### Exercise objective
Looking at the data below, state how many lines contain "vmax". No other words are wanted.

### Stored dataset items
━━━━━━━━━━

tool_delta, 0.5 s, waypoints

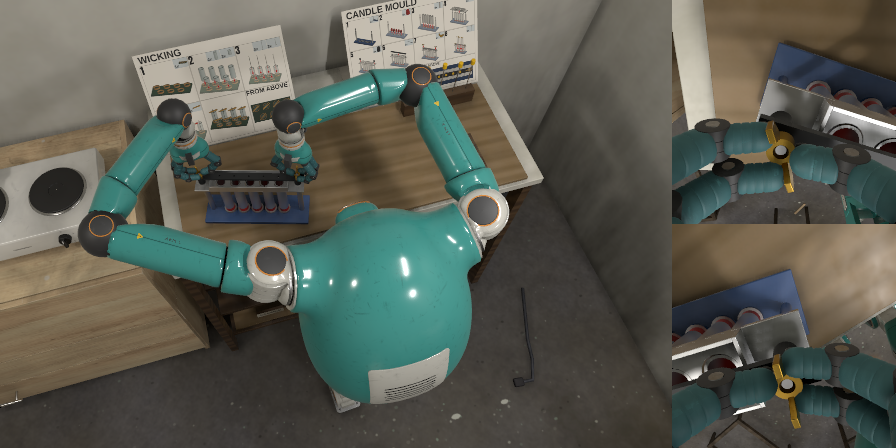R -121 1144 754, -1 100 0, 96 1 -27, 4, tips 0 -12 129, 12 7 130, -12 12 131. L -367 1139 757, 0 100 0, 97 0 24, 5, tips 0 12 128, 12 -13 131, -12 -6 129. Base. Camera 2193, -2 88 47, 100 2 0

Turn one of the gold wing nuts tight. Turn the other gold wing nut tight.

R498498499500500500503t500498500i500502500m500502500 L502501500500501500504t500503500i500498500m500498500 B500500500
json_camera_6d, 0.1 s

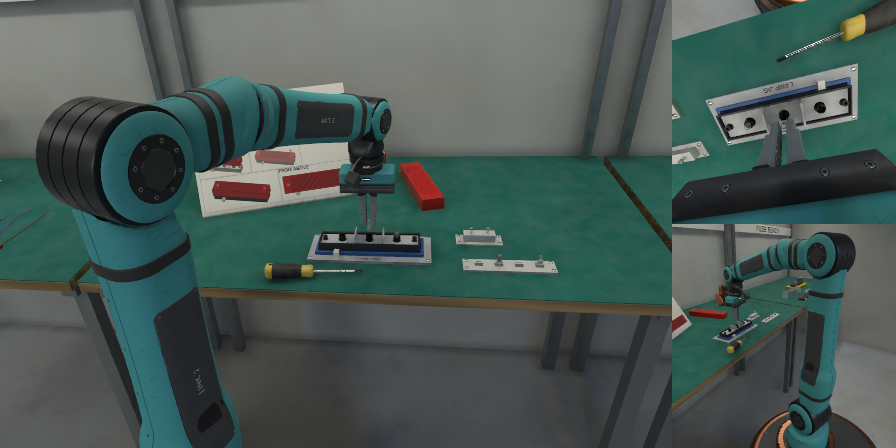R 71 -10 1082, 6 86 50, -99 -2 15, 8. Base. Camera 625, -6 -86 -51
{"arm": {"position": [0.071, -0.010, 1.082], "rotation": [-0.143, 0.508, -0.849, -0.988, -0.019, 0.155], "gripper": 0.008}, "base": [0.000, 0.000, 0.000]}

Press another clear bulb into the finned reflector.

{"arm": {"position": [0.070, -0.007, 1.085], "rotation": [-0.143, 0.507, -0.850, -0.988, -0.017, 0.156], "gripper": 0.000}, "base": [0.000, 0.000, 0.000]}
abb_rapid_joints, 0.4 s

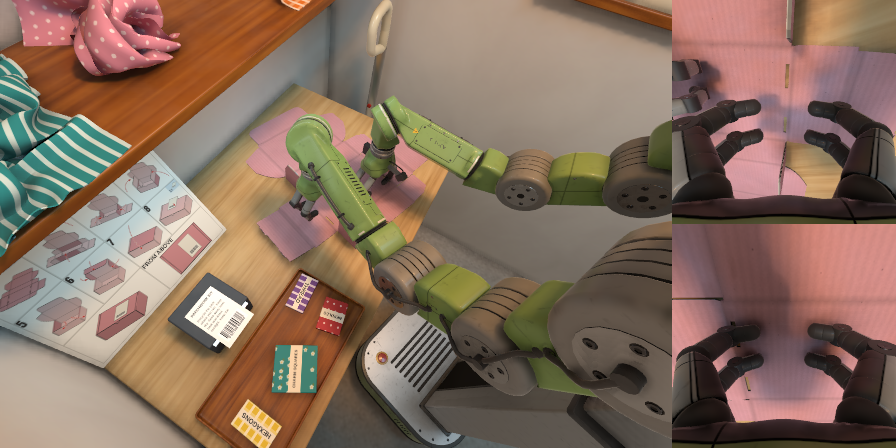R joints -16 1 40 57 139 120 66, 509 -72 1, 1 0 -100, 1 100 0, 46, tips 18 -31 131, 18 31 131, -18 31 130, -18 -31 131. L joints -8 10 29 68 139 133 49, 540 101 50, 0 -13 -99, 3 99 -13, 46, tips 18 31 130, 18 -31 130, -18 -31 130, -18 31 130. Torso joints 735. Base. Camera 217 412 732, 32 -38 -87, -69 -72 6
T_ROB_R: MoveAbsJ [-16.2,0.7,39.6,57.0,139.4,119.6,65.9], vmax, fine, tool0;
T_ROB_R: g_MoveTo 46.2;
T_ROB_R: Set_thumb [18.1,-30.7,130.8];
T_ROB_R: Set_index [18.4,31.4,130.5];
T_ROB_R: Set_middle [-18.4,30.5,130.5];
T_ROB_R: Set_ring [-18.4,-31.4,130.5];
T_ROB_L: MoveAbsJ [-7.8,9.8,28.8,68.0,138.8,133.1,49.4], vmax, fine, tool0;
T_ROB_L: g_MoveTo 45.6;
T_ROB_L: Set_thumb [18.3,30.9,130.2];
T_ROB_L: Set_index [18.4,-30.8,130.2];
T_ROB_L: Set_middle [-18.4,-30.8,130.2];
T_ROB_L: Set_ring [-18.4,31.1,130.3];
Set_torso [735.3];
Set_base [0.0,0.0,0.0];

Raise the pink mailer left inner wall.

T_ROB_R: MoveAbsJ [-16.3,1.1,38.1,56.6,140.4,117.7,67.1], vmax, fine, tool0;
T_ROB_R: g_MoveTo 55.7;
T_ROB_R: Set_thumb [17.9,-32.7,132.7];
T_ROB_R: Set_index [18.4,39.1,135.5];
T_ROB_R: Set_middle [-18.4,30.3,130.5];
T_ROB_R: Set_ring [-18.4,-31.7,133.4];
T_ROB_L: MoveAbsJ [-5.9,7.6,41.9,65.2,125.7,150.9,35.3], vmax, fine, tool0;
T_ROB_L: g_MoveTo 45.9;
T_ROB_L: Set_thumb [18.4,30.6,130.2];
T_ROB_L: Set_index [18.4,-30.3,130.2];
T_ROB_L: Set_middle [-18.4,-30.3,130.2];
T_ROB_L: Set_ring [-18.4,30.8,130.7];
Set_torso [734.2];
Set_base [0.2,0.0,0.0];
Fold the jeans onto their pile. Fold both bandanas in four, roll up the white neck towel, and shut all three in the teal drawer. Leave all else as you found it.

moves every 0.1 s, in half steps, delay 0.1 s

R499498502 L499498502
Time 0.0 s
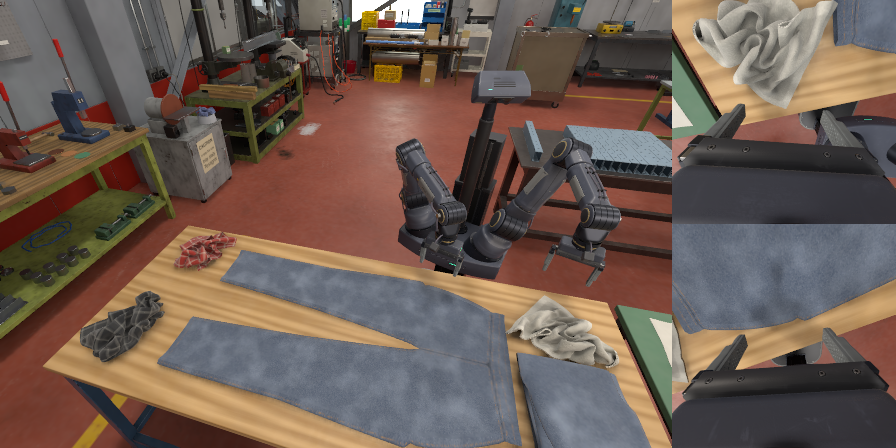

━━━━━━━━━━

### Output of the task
4